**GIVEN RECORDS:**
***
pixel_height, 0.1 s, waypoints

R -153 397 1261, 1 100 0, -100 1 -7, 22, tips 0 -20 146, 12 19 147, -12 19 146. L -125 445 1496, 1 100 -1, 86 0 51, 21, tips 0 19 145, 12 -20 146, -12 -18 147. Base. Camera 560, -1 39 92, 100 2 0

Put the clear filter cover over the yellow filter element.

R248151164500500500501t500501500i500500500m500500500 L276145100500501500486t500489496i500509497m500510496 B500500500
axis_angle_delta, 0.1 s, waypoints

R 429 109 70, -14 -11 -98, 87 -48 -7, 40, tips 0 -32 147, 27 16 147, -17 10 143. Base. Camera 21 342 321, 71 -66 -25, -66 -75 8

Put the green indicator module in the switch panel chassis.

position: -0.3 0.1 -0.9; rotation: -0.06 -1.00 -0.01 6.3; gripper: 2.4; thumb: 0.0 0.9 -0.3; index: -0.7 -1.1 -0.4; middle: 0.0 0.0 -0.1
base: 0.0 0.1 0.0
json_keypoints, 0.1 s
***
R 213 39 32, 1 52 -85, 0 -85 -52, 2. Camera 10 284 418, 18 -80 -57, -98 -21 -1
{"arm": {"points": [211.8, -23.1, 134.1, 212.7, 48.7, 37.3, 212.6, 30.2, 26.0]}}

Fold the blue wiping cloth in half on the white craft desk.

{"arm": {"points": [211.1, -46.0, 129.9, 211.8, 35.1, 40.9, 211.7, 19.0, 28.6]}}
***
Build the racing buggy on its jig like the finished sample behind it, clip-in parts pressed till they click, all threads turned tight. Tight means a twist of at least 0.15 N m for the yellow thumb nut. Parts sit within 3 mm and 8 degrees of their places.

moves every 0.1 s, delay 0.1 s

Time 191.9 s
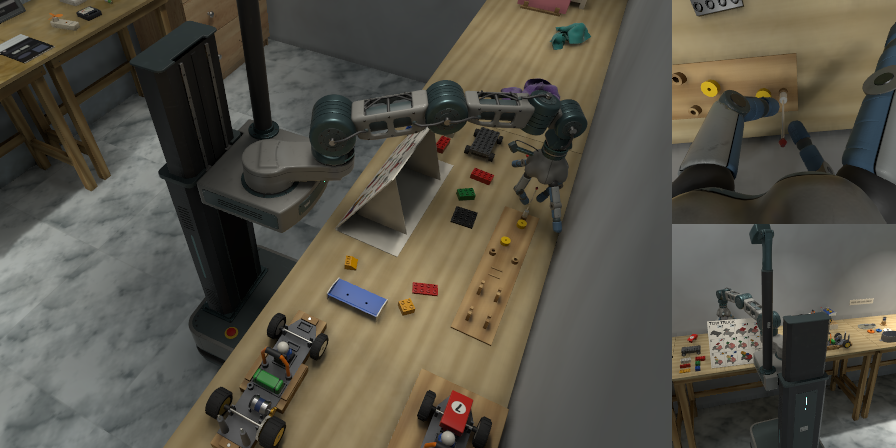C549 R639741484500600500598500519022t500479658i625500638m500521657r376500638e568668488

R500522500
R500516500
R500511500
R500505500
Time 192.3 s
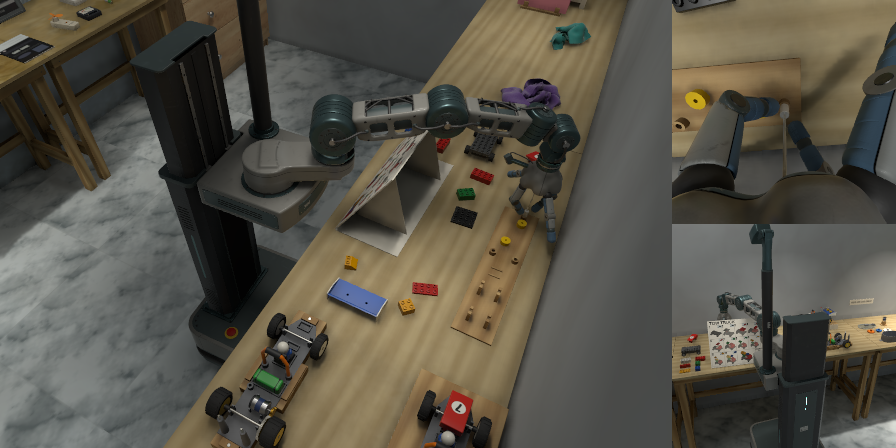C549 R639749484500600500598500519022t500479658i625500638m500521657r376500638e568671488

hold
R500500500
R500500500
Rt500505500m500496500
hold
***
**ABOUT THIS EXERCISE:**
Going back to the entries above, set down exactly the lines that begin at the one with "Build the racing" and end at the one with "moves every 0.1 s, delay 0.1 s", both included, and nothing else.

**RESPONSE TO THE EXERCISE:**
Build the racing buggy on its jig like the finished sample behind it, clip-in parts pressed till they click, all threads turned tight. Tight means a twist of at least 0.15 N m for the yellow thumb nut. Parts sit within 3 mm and 8 degrees of their places.

moves every 0.1 s, delay 0.1 s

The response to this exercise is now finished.